Distribution and potential linkage patterns of mzl-USCOs
This study is the first comparative analysis of the physical distribution of mzl-USCOs in the genomes of a wide range of animal taxa. We did not find mzl-USCOs to exhibit a noteworthy tendency of physical linkage when compared to randomly chosen protein-coding genes. Physical distances between USCO genes were found to be in general much larger than the average distances across which loci can be assumed to be linked in evolutionary timescales (<1000 bp; Springer & Gatesy, 2016). The resulting average extent of linkage of loci located on the same chromosome is thus likely negligible and cannot be a prioriassumed to violate assumptions of multispecies coalescent analyses, irrespective of whether the method is used for phylogenetic reconstruction or species delimitation. Although there was considerable variation across taxa, we found neighboring pairs of mzl-USCOs to be on average spatially located somewhat more closely together than pairs obtained by randomly choosing the same number of annotated protein-coding genes. A possible explanation for this result could be that mzl-USCOs have a small tendency to cluster in genomic regions that are under selection to remain in single-copy.
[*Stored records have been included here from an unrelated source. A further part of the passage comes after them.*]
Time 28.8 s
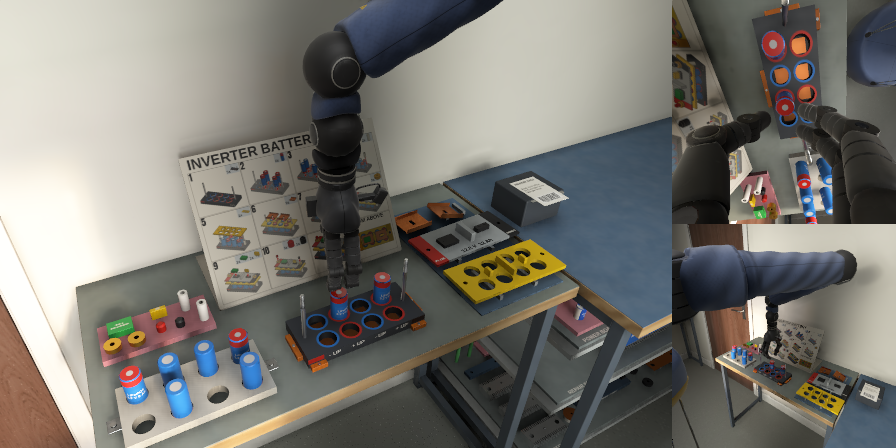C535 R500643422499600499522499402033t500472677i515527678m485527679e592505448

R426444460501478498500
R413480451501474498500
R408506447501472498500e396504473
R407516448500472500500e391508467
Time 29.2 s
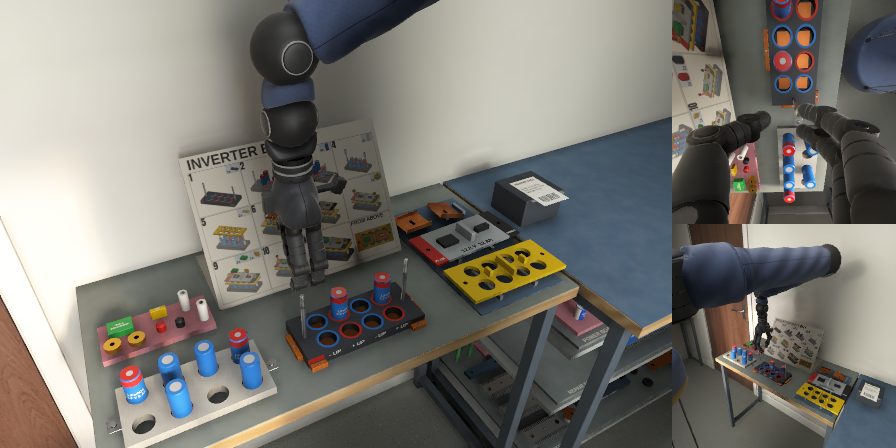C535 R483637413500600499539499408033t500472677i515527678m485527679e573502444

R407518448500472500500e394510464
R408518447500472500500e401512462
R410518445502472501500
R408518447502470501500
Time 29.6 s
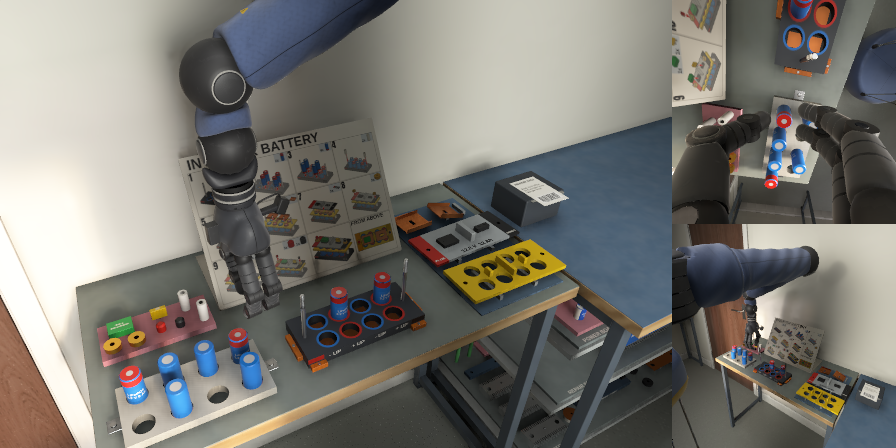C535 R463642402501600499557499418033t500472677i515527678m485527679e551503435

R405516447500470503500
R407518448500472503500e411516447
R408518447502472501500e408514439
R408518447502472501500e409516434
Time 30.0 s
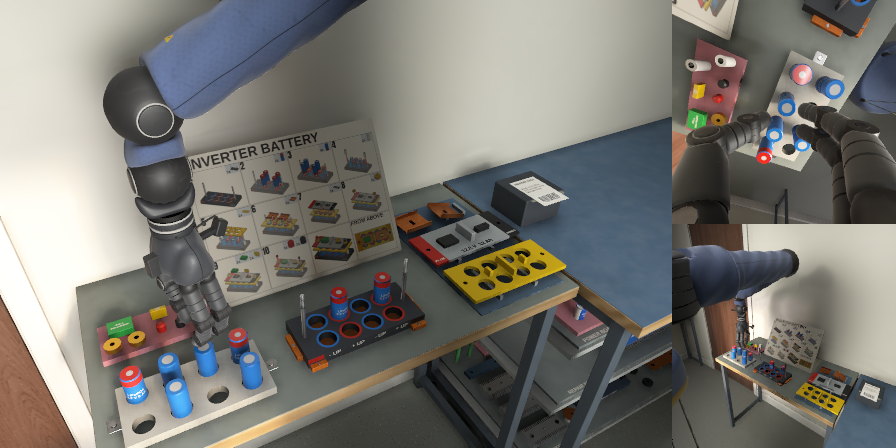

Mzl-USCOs were found to be rather evenly distributed over the chromosomes and do not cluster on particular chromosomes, indicated by high values of adjusted evenness of the USCO distribution. However, taxa with chromosomes of unequal length tended to have an unequal distribution of mzl-USCOs. This was demonstrated by the positive and significant correlation of the evenness of chromosome length and protein-coding gene distribution with that of the USCO distribution. As expected, longer chromosomes, and especially chromosomes with relatively more protein-coding genes than others, also contain more mzl-USCOs. However, chi-square tests showed that this correlation is not necessarily linear. In nematodes, for example, the correlation of the number of mzl-USCOs with that of protein-coding genes was negative, although this was based on few chromosomes of rather similar length. In particular the deviation of USCO number from chromosome length tended to be higher in birds which also have highly unequal chromosome sizes within their genomes. This deviation is probably due to the fact that gene density is high in short chromosomes (microchromosomes; e.g., International Chicken Genome Sequencing Consortium, 2004), which are particularly common in birds but are also found in some other vertebrates (Waters et al., 2021). Significant deviations from the distribution of protein-coding genes in general are probably caused by taxon-specific groupings of mzl-USCOs on certain chromosomes. However, such deviations do not seem to be conserved across major lineages, a pattern that is consistent with our observation that groupings of mzl-USCOs on the same chromosome are in most cases not phylogenetically conserved according to the current sampling of taxa. However, as some lineages were poorly covered by these analyses, it is difficult to make accurate statements about this for metazoans in general.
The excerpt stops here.